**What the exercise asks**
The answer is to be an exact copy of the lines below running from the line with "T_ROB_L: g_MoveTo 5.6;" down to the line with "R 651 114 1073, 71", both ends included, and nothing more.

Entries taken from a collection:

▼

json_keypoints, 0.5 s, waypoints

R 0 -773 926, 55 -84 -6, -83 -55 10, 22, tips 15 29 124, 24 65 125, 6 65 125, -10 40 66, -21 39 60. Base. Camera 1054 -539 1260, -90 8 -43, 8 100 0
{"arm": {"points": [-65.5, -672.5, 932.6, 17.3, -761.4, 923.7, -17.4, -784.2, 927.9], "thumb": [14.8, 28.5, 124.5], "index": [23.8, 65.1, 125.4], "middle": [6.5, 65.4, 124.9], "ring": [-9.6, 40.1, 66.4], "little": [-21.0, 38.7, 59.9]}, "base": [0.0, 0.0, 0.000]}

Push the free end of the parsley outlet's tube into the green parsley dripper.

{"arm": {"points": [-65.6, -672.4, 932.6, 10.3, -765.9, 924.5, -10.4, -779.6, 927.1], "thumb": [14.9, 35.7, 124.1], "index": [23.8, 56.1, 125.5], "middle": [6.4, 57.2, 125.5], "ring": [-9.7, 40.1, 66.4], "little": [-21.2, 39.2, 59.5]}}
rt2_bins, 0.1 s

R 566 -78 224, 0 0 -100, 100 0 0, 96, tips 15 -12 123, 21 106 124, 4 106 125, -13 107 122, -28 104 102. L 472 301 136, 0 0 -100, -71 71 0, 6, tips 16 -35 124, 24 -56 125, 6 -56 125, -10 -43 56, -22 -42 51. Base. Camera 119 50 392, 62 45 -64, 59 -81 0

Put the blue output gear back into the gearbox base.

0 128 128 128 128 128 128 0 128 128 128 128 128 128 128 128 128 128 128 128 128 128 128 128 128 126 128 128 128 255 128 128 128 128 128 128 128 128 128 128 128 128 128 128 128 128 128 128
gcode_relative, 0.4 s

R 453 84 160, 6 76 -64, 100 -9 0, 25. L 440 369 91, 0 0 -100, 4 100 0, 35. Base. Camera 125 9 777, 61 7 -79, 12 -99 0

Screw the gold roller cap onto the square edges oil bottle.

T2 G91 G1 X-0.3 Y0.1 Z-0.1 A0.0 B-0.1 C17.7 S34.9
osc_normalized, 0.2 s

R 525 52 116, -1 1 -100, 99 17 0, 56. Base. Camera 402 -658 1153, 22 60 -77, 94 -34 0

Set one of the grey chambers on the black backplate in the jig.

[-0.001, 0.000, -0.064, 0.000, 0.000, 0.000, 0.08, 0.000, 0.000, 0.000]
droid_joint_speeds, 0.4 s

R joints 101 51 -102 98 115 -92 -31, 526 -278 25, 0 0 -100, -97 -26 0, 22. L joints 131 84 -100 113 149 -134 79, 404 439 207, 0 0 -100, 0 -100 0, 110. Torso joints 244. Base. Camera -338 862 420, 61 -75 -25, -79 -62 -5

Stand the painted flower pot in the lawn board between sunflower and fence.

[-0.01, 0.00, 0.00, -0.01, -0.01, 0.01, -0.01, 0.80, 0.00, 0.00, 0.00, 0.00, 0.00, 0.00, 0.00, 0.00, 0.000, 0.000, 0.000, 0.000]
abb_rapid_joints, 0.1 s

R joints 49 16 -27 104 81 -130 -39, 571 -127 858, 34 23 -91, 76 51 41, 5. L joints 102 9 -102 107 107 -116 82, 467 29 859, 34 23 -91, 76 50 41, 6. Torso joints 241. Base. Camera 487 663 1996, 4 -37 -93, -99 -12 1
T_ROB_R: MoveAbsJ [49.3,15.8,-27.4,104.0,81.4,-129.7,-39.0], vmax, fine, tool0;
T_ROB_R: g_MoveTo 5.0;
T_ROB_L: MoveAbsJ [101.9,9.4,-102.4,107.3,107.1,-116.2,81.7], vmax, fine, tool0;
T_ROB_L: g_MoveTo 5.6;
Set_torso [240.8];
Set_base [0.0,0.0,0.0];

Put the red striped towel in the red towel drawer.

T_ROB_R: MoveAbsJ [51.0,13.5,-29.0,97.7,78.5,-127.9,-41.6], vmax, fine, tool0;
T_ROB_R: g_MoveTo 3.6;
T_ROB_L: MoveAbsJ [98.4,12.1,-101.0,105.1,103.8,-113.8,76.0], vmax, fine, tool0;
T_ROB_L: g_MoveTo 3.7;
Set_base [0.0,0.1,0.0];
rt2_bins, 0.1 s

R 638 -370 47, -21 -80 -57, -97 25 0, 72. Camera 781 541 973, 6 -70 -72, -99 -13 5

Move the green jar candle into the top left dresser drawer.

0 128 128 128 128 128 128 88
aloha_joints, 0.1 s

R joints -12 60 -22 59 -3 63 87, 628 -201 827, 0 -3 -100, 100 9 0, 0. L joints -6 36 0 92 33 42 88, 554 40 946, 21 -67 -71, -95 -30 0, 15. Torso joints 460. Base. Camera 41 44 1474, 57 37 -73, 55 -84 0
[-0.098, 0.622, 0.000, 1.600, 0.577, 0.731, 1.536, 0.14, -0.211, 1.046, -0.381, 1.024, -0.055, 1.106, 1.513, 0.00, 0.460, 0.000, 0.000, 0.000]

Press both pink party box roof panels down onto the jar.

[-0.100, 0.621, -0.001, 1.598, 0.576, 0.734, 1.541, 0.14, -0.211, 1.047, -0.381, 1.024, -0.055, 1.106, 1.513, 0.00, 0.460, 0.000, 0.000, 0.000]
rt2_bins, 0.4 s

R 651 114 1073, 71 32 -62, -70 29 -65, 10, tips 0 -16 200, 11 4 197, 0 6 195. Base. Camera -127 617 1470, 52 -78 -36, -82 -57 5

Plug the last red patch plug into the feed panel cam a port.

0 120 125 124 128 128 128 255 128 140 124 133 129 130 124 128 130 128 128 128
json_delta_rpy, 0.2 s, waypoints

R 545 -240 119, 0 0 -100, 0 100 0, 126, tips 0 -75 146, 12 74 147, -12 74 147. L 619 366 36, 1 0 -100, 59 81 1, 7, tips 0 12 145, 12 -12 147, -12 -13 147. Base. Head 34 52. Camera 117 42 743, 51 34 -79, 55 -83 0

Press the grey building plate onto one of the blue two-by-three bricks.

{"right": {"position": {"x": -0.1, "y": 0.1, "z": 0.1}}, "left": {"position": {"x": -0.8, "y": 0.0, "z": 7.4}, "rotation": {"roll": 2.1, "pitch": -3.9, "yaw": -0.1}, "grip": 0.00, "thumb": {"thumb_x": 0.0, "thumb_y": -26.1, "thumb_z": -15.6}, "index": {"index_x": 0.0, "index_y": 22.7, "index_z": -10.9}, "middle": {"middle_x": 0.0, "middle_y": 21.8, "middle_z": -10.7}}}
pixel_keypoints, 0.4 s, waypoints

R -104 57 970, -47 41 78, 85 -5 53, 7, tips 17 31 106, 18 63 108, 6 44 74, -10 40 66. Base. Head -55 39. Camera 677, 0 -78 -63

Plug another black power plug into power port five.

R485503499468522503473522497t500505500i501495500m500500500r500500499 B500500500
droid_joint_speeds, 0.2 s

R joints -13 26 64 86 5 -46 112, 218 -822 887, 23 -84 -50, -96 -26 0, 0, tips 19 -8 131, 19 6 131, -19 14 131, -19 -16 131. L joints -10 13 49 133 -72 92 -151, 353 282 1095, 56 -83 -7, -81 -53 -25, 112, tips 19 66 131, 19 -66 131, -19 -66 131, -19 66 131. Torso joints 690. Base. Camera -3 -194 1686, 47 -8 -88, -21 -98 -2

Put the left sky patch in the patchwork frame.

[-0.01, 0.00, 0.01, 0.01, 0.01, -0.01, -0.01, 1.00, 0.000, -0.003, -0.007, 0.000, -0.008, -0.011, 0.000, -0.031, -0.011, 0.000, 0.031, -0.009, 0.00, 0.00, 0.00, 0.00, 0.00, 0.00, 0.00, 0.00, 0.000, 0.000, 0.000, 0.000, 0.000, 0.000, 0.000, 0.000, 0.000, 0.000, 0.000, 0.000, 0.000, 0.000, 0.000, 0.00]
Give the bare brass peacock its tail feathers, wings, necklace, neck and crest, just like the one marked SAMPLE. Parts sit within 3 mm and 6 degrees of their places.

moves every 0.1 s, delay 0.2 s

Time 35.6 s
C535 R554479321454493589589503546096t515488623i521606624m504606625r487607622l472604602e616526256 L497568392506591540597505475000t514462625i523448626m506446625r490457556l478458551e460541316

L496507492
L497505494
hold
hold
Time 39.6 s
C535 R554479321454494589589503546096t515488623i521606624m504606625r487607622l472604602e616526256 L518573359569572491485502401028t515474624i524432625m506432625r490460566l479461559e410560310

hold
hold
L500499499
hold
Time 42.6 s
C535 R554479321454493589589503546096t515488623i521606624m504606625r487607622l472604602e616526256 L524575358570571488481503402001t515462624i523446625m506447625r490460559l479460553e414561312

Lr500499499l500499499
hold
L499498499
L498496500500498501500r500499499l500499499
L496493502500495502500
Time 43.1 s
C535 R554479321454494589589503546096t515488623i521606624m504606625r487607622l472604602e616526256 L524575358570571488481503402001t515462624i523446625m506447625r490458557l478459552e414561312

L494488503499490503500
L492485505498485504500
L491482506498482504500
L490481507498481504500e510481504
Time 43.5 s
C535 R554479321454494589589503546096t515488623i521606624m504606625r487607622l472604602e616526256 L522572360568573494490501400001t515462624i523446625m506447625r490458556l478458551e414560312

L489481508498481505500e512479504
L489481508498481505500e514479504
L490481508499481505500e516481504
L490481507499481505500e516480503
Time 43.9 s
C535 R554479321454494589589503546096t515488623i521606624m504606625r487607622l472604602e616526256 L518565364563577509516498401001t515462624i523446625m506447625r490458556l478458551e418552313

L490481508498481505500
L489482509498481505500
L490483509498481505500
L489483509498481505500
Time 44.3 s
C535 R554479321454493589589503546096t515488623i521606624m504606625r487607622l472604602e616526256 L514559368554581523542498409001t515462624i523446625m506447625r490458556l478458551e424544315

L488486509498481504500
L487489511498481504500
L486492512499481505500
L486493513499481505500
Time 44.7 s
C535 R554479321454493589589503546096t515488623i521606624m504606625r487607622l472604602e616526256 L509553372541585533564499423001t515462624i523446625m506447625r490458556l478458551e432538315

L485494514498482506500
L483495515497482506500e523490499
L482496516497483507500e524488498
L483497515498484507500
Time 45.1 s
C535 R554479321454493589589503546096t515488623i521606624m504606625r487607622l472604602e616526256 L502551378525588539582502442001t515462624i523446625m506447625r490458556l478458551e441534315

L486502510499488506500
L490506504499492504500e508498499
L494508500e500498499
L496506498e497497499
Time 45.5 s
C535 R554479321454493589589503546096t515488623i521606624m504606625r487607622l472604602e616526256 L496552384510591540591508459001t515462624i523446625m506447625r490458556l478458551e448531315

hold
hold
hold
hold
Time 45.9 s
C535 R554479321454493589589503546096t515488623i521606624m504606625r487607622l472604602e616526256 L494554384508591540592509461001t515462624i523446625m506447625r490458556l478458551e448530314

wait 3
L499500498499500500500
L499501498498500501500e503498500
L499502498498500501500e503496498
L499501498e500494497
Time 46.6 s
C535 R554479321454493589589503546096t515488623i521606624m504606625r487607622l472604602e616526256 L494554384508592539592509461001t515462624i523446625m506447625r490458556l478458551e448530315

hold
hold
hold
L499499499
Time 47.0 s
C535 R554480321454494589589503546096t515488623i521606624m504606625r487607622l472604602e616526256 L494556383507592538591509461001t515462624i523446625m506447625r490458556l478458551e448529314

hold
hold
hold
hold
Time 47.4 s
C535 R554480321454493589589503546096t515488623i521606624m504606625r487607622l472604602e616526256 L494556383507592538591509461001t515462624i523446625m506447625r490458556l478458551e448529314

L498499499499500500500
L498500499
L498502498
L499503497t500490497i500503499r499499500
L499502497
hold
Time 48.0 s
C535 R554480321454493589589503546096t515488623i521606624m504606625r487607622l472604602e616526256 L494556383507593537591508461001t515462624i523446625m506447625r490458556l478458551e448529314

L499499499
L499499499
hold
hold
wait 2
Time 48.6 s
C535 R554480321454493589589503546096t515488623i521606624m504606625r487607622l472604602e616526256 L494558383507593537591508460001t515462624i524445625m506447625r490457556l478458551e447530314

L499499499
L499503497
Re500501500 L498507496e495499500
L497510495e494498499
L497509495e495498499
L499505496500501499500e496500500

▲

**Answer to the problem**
T_ROB_L: g_MoveTo 5.6;
Set_torso [240.8];
Set_base [0.0,0.0,0.0];

Put the red striped towel in the red towel drawer.

T_ROB_R: MoveAbsJ [51.0,13.5,-29.0,97.7,78.5,-127.9,-41.6], vmax, fine, tool0;
T_ROB_R: g_MoveTo 3.6;
T_ROB_L: MoveAbsJ [98.4,12.1,-101.0,105.1,103.8,-113.8,76.0], vmax, fine, tool0;
T_ROB_L: g_MoveTo 3.7;
Set_base [0.0,0.1,0.0];
rt2_bins, 0.1 s

R 638 -370 47, -21 -80 -57, -97 25 0, 72. Camera 781 541 973, 6 -70 -72, -99 -13 5

Move the green jar candle into the top left dresser drawer.

0 128 128 128 128 128 128 88
aloha_joints, 0.1 s

R joints -12 60 -22 59 -3 63 87, 628 -201 827, 0 -3 -100, 100 9 0, 0. L joints -6 36 0 92 33 42 88, 554 40 946, 21 -67 -71, -95 -30 0, 15. Torso joints 460. Base. Camera 41 44 1474, 57 37 -73, 55 -84 0
[-0.098, 0.622, 0.000, 1.600, 0.577, 0.731, 1.536, 0.14, -0.211, 1.046, -0.381, 1.024, -0.055, 1.106, 1.513, 0.00, 0.460, 0.000, 0.000, 0.000]

Press both pink party box roof panels down onto the jar.

[-0.100, 0.621, -0.001, 1.598, 0.576, 0.734, 1.541, 0.14, -0.211, 1.047, -0.381, 1.024, -0.055, 1.106, 1.513, 0.00, 0.460, 0.000, 0.000, 0.000]
rt2_bins, 0.4 s

R 651 114 1073, 71 32 -62, -70 29 -65, 10, tips 0 -16 200, 11 4 197, 0 6 195. Base. Camera -127 617 1470, 52 -78 -36, -82 -57 5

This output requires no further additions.